Obviously the first option is the conceptually simplest one, but might get tedious in certain contexts, while the second option is the most flexible one, at the cost of requiring the reader to "fill in the gaps". That's why one of those will generally be used. The first is more likely to be used when teaching, or in contexts where the second option would be no big advantage or even a disadvantage, while the second option will more likely be used when the audience can be expected to be experienced with matrices and the sloppiness provides significant simplification.

Note that the sloppiness can be justified only because it does not introduce any ambiguity. Whenever sloppiness could create ambiguity, one should be strict in the application of concepts.

Solution 3:

Scalar multiplication can be defined as short-hand for matrix product with kronecker product with identity matrix:

$$s{\bf A} = (s\otimes{\bf I}_m){\bf A} = {\bf A}(s\otimes{\bf I}_n)$$

So it is a short hand to not have to write cumbersome expressions and Kronecker products would probably be confusing to introduce when you start learning linear algebra.
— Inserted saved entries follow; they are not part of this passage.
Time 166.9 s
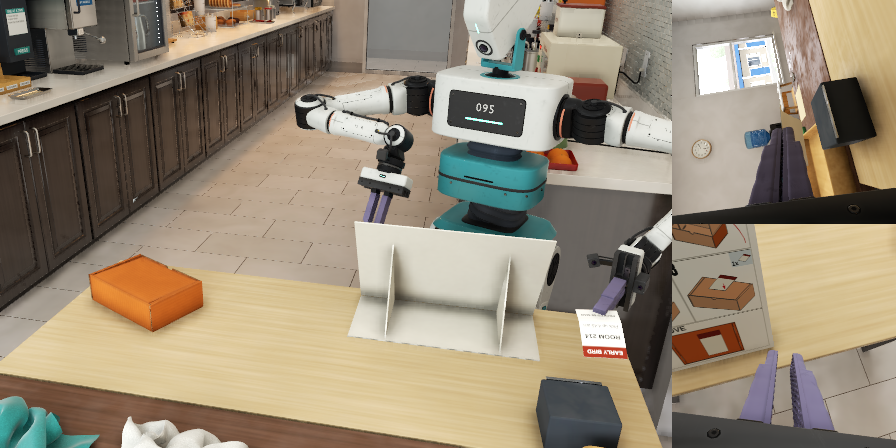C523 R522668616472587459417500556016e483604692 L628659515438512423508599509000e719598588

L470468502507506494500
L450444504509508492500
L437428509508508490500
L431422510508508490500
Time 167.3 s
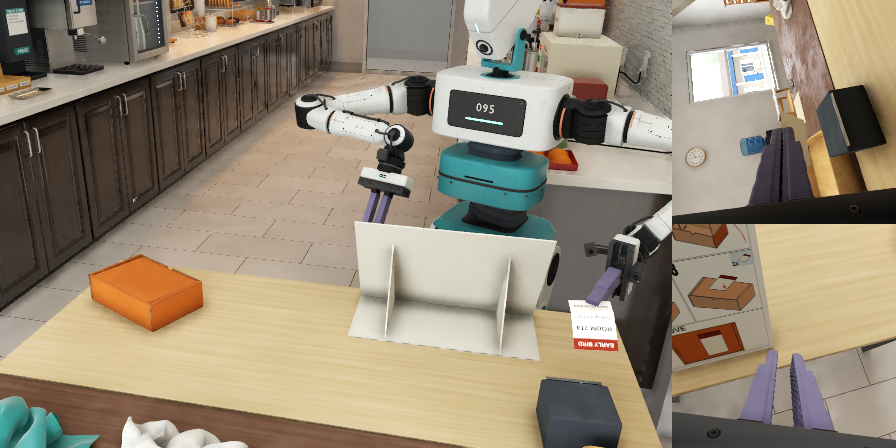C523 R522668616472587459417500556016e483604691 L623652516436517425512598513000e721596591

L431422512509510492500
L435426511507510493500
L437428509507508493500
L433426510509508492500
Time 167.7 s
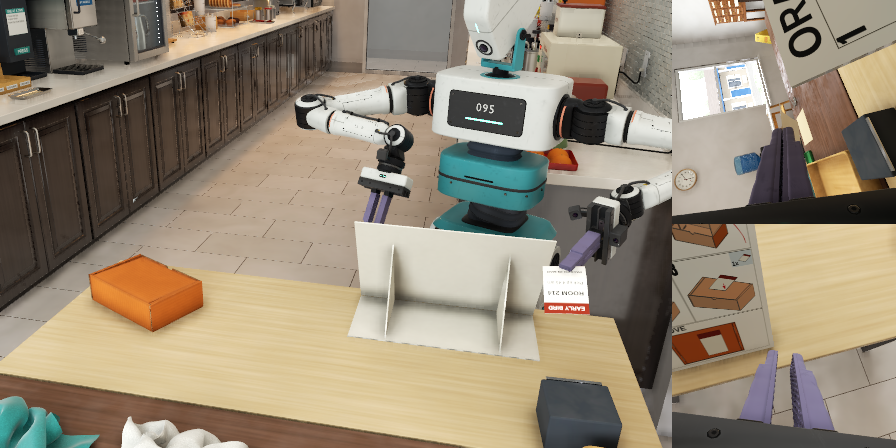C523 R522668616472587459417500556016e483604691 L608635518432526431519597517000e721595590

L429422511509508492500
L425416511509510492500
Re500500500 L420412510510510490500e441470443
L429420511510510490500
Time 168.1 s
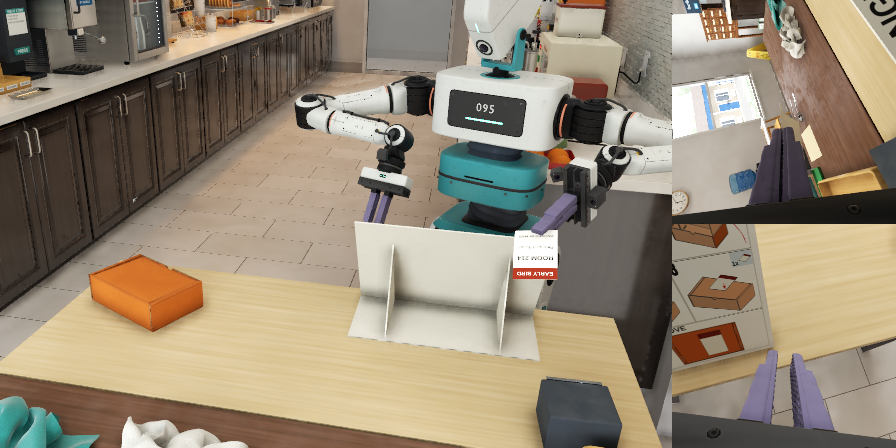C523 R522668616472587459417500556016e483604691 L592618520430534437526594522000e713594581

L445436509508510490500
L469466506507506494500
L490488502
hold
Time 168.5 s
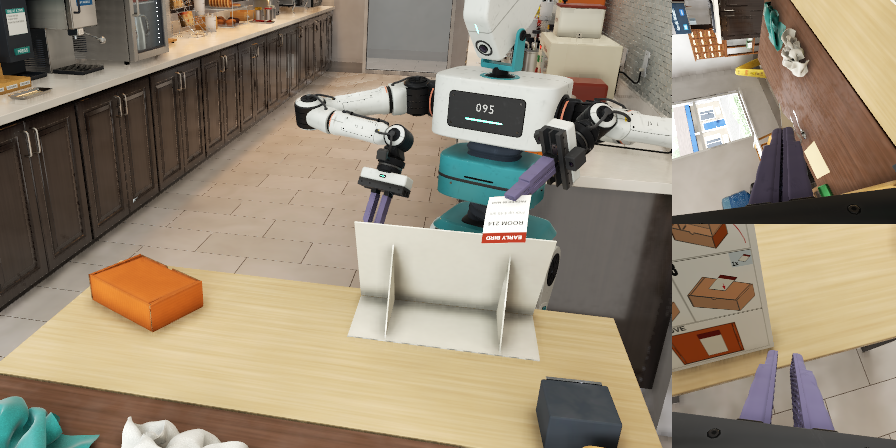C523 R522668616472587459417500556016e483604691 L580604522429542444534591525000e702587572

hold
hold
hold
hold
EDIT One thing that is practical with this interpretation is that it will remain faithful with respect to abstractions of matrix representation. If we have a 2x2 complex matrix implemented as a 4x4 real matrix (2x2 blocks of 2x2 each), then "scalar multiplication" for our representation would be multiplication with the kronecker product between the complex scalar (implemented as a 2x2 real block) and ${\bf I}_2$.